Her friends took no small satisfaction in contrasting her brilliant and comfortable future with her somewhat precarious past. Lennox, nevertheless, was congratulated on the right hand and on the left; but none too often for his faith. That of Miss Everett was not put to so severe a test, although she was frequently reminded by acquaintances of a moralizing turn that she had reason to be very thankful for Mr. Lennox’s choice. To these assurances Marian listened with a look of patient humility, which was extremely becoming. It was as if for his sake she could consent even to be bored.
Within a fortnight after their engagement had been made known, both parties returned to New York. Lennox lived in a house of his own, which he now busied himself with repairing and refurnishing; for the wedding had been fixed for the end of October. Miss Everett lived in lodgings with her father, a decayed old gentleman, who rubbed his idle hands from morning till night over the prospect of his daughter’s marriage.

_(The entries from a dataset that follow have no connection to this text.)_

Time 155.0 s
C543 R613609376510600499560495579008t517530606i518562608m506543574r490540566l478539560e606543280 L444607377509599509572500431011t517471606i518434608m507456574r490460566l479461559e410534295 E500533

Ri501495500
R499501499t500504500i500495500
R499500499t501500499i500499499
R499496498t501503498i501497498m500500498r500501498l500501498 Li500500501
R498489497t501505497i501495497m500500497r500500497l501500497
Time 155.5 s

John Lennox, habitually a man of numerous resources, fond of reading, fond of music, fond of society and not averse to politics, passed the first weeks of the Autumn in a restless, fidgety manner. When a man approaches middle age he finds it difficult to wear gracefully the distinction of being engaged. He finds it difficult to discharge with becoming alacrity the various petits soins incidental to the position. There was a certain pathetic gravity, to those who knew him well, in Lennox’s attentions. One-third of his time he spent in foraging in Broadway, whence he returned half-a-dozen times a week, laden with trinkets and gimcracks, which he always finished by thinking it puerile and brutal to offer his mistress. Another third he passed in Mrs. Everett’s drawing-room, during which period Marian was denied to visitors. The rest of the time he spent, as he told a friend, God knows how. This was stronger language than his friend expected to hear, for Lennox was neither a man of precipitate utterance, nor, in his friend’s belief, of a strongly passionate nature. But it was evident that he was very much in love; or at least very much off his balance.

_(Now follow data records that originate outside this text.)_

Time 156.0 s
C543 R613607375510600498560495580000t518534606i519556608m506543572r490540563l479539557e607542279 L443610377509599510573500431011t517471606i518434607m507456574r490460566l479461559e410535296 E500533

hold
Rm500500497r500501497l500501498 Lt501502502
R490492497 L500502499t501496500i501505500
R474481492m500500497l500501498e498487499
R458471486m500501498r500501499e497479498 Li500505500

“When I’m with her it’s all very well,” he pursued, “but when I’m away from her I feel as if I were thrust out of the ranks of the living.”
“Well, you must be patient,” said his friend; “you’re destined to live hard, yet.”

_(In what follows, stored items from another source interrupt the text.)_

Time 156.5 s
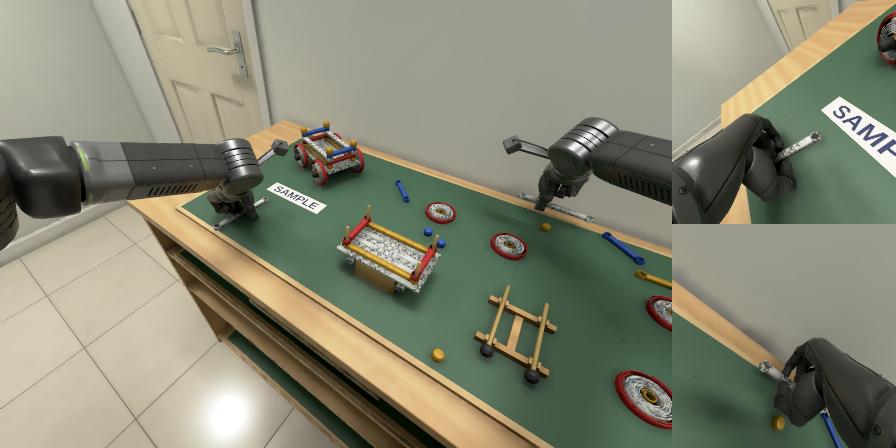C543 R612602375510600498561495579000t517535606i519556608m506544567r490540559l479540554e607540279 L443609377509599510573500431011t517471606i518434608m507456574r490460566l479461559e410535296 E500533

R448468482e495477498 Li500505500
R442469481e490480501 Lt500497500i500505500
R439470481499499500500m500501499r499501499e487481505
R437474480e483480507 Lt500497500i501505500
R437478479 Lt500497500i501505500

Lennox was silent, and his face remained rather more sombre than the other liked to see it.
“I hope there’s no particular difficulty,” the latter resumed; hoping to induce him to relieve himself of whatever weighed upon his consciousness.
“I’m afraid sometimes I—afraid sometimes she doesn’t really love me.”
“Well, a little doubt does no harm. It’s better than to be too sure of it, and to sink into fatuity. Only be sure you love her.”
“Yes,” said Lennox, solemnly, “that’s the great point.”
One morning, unable to fix his attention on books and papers, he bethought himself of an expedient for passing an hour.
He had made, at Newport, the acquaintance of a young artist named Gilbert, for whose talent and conversation he had conceived a strong relish. The painter, on leaving Newport, was to go to the Adirondacks, and to be back in New York on the first of October, after which time he begged his friend to come and see him.
It occurred to Lennox on the morning I speak of that Gilbert must already have returned to town, and would be looking for his visit. So he forthwith repaired to his studio.
Gilbert’s card was on the door, but, on entering the room, Lennox found it occupied by a stranger—a young man in painter’s garb, at work before a large panel. He learned from this gentleman that he was a temporary sharer of Mr. Gilbert’s studio, and that the latter had stepped out for a few moments. Lennox accordingly prepared to await his return. He entered into conversation with the young man, and, finding him very intelligent, as well as, apparently, a great friend of Gilbert, he looked at him with some interest. He was of something less than thirty, tall and robust, with a strong, joyous, sensitive face, and a thick auburn beard. Lennox was struck with his face, which seemed both to express a great deal of human sagacity and to indicate the essential temperament of a painter.
“A man with that face,” he said to himself, “does work at least worth looking at.”
He accordingly asked his companion if he might come and look at his picture. The latter readily assented, and Lennox placed himself before the canvas.
It bore a representation of a half-length female figure, in a costume and with an expression so ambiguous that Lennox remained uncertain whether it was a portrait or a work of fancy: a fair-haired young woman, clad in a rich mediæval dress, and looking like a countess of the Renaissance. Her figure was relieved against a sombre tapestry, her arms loosely folded, her head erect and her eyes on the spectator, toward whom she seemed to move—“Dans un flot de velours traînant ses petits pieds.”
As Lennox inspected her face it seemed to reveal a hidden likeness to a face he well knew—the face of Marian Everett. He was of course anxious to know whether the likeness was accidental or designed.
“I take this to be a portrait,” he said to the artist, “a portrait ‘in character.’”
“No,” said the latter, “it’s a mere composition: a little from here and a little from there.